Oh, my heart filled up with joy and pain when I was in the classroom. Sure I had a life and another purpose that superseded being a teacher and it was being a wife. Eventually, becoming a mom interfered as well. Yet, what I am talking about is that purpose that somewhere inside of you … you just know you are meant to be there in that place. That is how I felt about teaching. Well, shoot when my babies started I arriving I knew I was supposed to be home with them, but what I wasn’t prepared for what that sense of purpose was gone. That feeling I felt when I was teaching … was … well gone.

I know…I know some of you are thinking “Well, you are a Mom now THAT is your purpose!” I am here to tell you that my head and my heart KNEW God wanted me home, but something in my being wasn’t grasping the idea that being a Mom was a purpose. Maybe I am slow. I remember PLEADING with God to show me my purpose.

Lord please show me what my purpose is here! Help me! I am feeling so misplaced, lost, confused, inadequate, I can do more than this,  … 

I recall within days of finally truly PLEADING with Him that I was at my computer and the radio was on Family Life Radio when this song came on about a busy Mom and all the seemingly mundane things we do … and … well … I sat there and cried as I heard him say it matters. Then shortly after that hearing the words “God could have chosen anyone to be their Mom, but He didn’t … He chose you!” THIS….THIS was the beginning of me seeing His plan for me.

See it isn’t as much about feeling purpose as it is rather about allowing Him to work each day through you to achieve purpose. 

That realization came to me through a series of little moments…a movie called Mom’s Night Out, which is where I heard AGAIN that God chose me, books, watching our kids grow and interact with others, SLOWING down my pace to hear Him, and learning to wait on my Lord. Tonight though was the first time I wrote it out like that in bold print and I am crying now as it really becomes even more real to me. Sharing with you all ALWAYS brings something new to light.

“We know that all things work for good for those who love God, who are called according to his purpose.” Romans 8:28

See it is called according to His purpose. My hang up was in thinking that His purpose wasn’t great or grandeur enough. He has placed a dream in my heart and I am sure one day I will see it come true.
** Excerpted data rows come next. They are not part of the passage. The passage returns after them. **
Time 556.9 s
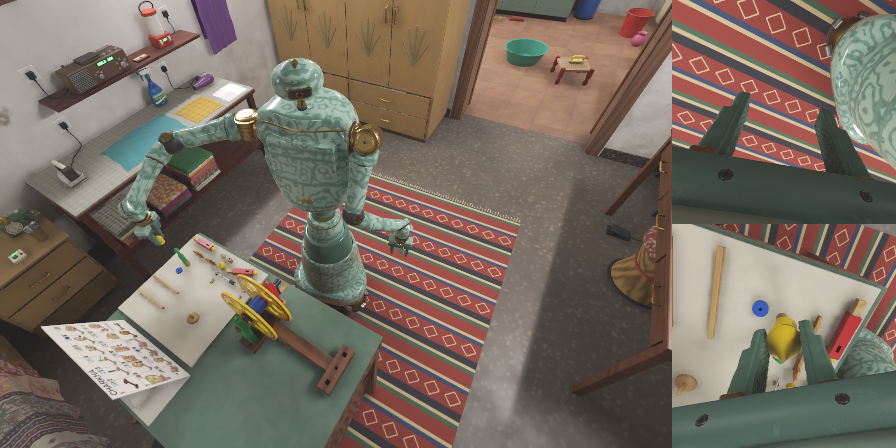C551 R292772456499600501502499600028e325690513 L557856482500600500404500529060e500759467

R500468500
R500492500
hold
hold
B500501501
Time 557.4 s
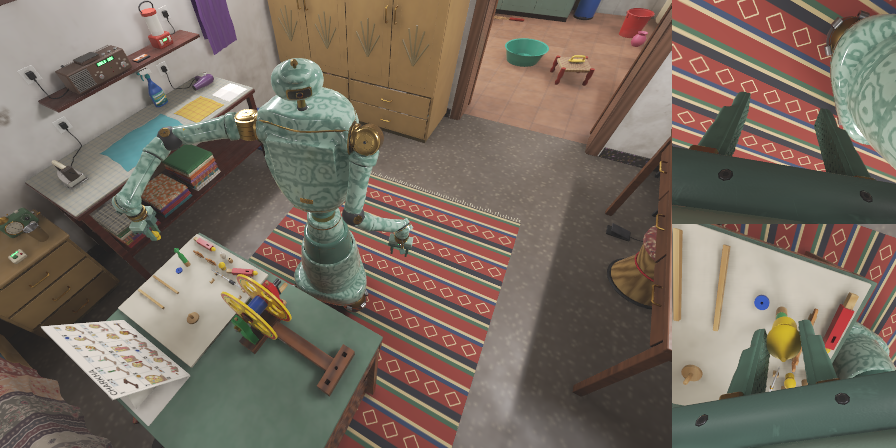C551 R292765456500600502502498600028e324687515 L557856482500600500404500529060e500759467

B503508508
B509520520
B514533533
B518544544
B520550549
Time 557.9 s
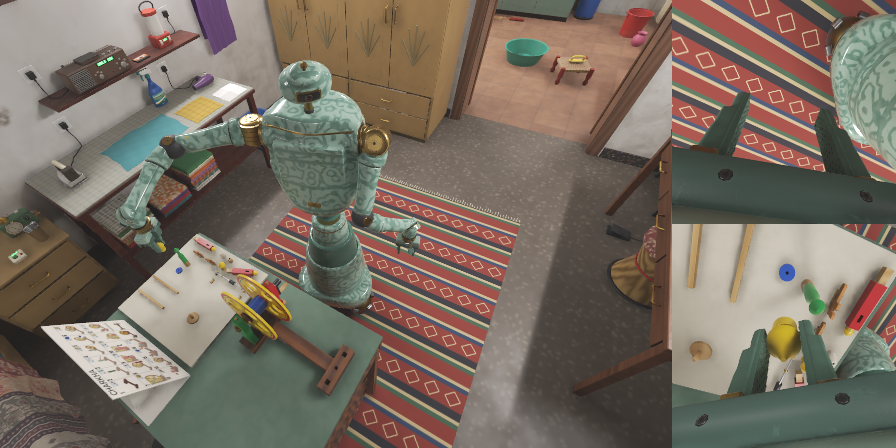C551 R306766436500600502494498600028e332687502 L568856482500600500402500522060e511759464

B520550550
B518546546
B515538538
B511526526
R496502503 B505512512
Yet, each day He leads my steps to His purpose for that day and eventually one step at a time all the steps will come together. Just like now I can look back and see how EVERYTHING good and bad has gotten me here, I am sure I will look back then and see exactly the same thing. Probably how my crazy random blogging was a part of something even greater to come.
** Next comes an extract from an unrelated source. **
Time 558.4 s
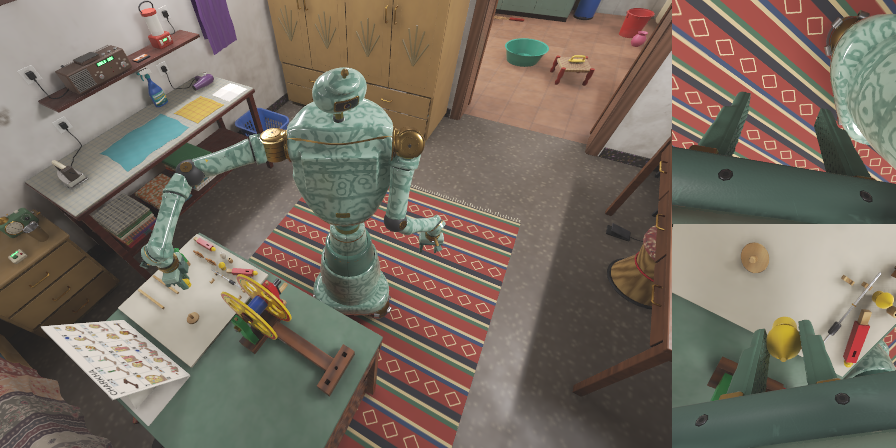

So, if you are struggling with being a Mom and finding your purpose please know He is working HIS purpose through you in each moment. For now He needs you to allow Him to work through you. Right? Or Wrong?

I am praying for you! Please pray for me!

Who, But God Knew — Part 4

I thought is was fitting to finish this story on our #4 baby’s 3rd Birthday.

This might be the hardest part of the story for me because the time before her birth was a very difficult time for us. Financially things were not easy and many people judged us for me not  finding a job while he was laid off and for choosing to home school. Though the hardest part was how to pay the bills.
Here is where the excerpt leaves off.